Monday, October 5, 2009
I had some free time finally to sit and work on my training plan, it's much tougher than I anticipated. When you're first starting out things are easy - you struggle just to do the bare minimum suggested training. You ignore all the "fine points" and advanced topics, and just focus on getting yourself to the start line prepared to finish the distance. I'm learning that as your expected performance increases, the amount of detailed planning required increases correspondingly.

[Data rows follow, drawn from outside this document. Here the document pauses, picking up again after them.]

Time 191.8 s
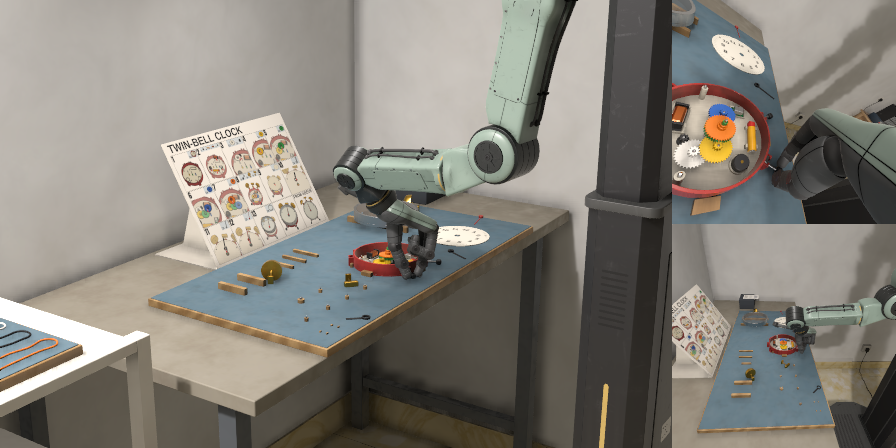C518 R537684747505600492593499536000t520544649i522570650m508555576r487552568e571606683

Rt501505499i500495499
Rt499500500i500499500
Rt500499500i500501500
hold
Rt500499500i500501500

Tonight I broke down IM St. George prep. Today was the first day of week 30, meaning I have 7 months of time to train, which should be plenty. Here is the rough breakdown of volume for that time:
Preparation: Weeks 30 through 25: 12 hours
Base Phase 1: Weeks 24 through 21: 16 hours
Base Phase 2: Weeks 20 through 17: 17 hours
Base Phase 3: Weeks 16 through 13: 18 hours
Build Phase 1: Weeks 12 through 9: 17 hours
Build Phase 2: Weeks 8 through 5: 16 hours
Peak Phase: Weeks 4 and 3: 12 hours
Race Phase (taper): Weeks 2 and 1: 10 hours
This is a slight increase over my volume from IMAZ in 2008, which is exactly what I want. However, it's a huge increase over the last 5 months - where I've been pretty lethargic. I'm having a hard time imagining how I'm going to fit 12 hours a week into my current schedule. I've started a new job recently, I'm addicted to the NFL (again), Curb Your Enthusiasm is back on the air, and I have an amazing girlfriend whom I'd love to not abandon. It will all work out, I'm just not sure how.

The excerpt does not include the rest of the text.